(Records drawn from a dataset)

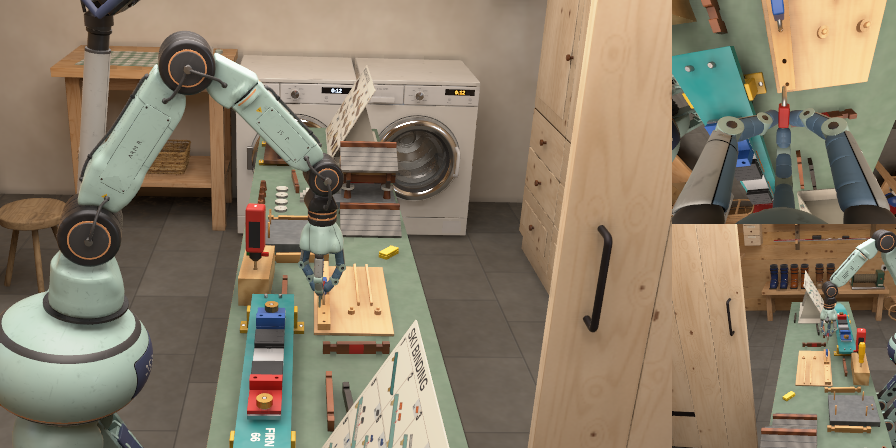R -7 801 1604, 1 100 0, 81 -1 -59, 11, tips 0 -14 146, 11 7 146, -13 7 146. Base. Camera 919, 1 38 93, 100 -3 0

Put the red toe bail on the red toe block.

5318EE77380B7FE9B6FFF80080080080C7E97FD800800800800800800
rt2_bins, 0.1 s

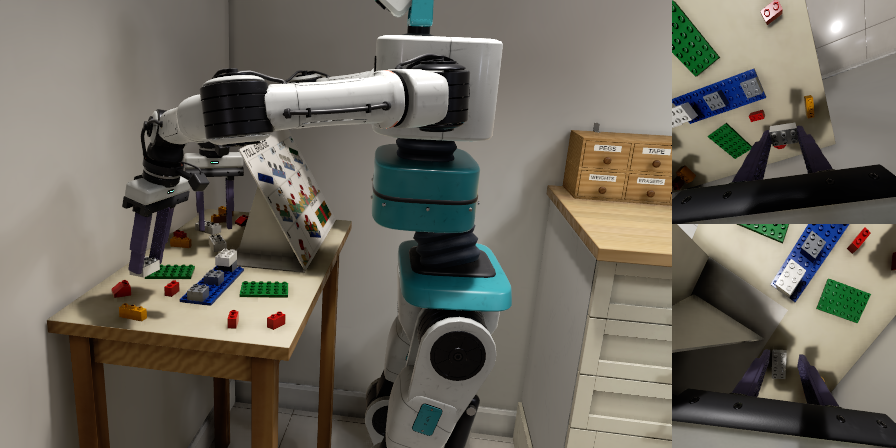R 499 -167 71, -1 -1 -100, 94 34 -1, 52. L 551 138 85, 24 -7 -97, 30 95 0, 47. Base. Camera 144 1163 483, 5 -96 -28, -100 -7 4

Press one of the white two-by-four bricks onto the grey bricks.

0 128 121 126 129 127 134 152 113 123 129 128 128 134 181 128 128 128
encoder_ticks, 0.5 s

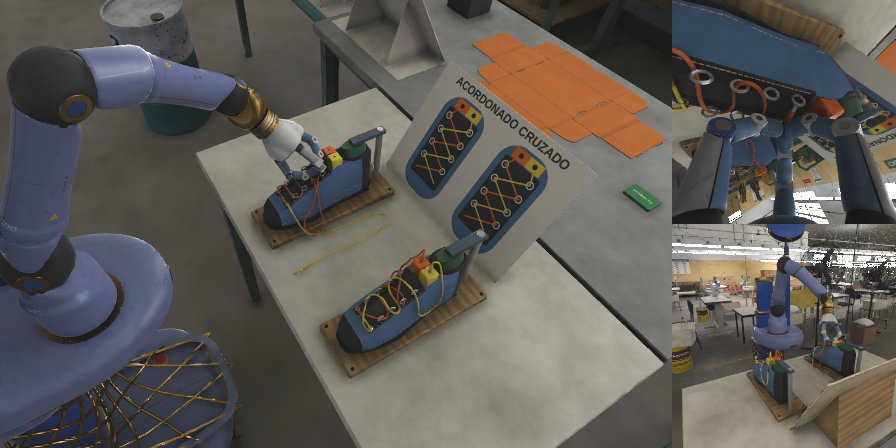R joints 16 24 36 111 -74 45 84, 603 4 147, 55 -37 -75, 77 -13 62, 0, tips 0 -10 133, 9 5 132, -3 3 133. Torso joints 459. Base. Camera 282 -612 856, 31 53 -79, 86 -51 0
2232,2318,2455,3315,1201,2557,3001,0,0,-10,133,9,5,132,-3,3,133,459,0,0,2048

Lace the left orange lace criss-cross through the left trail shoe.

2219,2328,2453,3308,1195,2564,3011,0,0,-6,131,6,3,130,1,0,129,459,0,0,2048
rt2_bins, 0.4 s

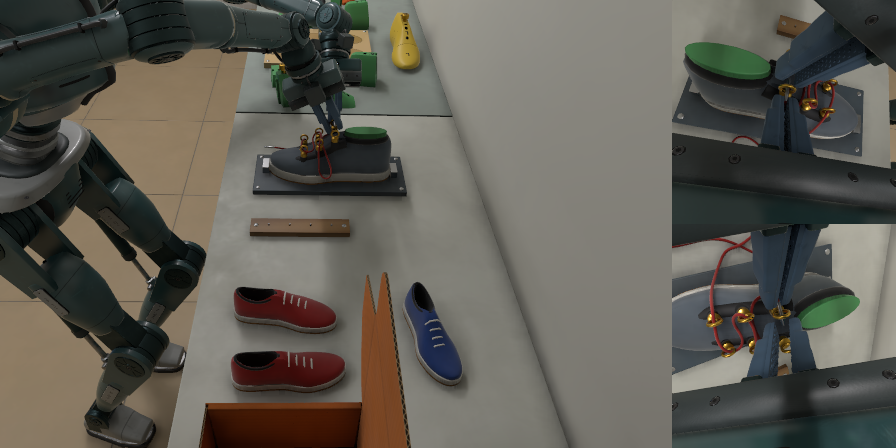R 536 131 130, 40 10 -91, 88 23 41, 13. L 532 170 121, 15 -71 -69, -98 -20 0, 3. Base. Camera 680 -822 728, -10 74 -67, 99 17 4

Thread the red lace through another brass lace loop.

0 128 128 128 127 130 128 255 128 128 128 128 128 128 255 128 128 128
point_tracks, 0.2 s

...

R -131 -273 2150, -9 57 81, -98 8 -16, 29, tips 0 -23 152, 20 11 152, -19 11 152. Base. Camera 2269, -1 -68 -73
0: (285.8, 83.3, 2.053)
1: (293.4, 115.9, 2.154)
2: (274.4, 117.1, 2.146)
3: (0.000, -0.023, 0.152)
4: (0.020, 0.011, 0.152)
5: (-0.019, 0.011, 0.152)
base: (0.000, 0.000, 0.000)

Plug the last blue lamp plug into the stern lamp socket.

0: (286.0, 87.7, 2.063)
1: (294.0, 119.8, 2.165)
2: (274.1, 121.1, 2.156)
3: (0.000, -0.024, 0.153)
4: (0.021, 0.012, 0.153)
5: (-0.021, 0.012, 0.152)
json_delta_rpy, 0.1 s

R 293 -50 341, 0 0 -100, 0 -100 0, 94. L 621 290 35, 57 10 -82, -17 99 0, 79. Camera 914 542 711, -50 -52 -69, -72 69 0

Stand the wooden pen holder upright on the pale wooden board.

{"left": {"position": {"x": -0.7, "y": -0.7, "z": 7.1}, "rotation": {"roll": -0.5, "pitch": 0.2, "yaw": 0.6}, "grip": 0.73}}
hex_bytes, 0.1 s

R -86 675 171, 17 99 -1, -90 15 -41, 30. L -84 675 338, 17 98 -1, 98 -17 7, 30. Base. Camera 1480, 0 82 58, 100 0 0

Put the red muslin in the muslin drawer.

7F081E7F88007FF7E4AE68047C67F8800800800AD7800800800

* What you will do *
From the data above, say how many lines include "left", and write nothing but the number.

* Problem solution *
2